Now, there is a regulator called an LM7812, that will give a regulated 12VDC output. The headline on the datasheet (from Fairchild) describes this component as a "1A regulator". But later, the datasheet claims a maximum 2.2A peak current.

If I put 20VDC 1.0A into an LM7812, do I get 12VDC 1.6A out?
Not continuously.

But from http://www.hosfelt.com/
you could buy an

"adaptor", which is really a
12 VCT 3 Amp (6-0-6) Power Transformer
for $8.99, it's part number is 56-192

and four
Diodes, 1N5401, at $0.12 ea.

and build yourself an unregulated supply that should be able to power this pump.
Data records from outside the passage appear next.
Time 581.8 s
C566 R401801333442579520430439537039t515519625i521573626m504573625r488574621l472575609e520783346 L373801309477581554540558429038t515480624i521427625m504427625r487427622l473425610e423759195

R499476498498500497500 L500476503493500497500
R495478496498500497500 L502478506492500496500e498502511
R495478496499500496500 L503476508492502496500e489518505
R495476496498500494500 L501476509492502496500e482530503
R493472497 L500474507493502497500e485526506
Hosfelt has wall transformers but they don't go up to 1.4 A.

You could also get two of their

12 VDC @ 800 mA Adapter $US 3.25
Mfg. - DV-1280
2-1/4" x 1-7/8" x 2-1/8"
Input: 120 VAC, 60Hz, 16 watt
Output: 12 VDC @ 800mA
The enclosure and the 6ft cord are
black. Center is positive for polarity.
Right angle coaxial jack.
OD - .215", ID - .082"
part number 56-922

and wire up some kind of current sharing arrangement with two 0.5 ohm 1/2 w resistors, but it's not very elegant.

The difference between the 1A and 2.2A figures is mainly that 1A is the guaranteed minimum that it will deliver while 2.2A is not. It isn't clear but I suspect that the 2.2A peak is measured for a short duration, not steady state. You cannot rely on that 2.2A at all times.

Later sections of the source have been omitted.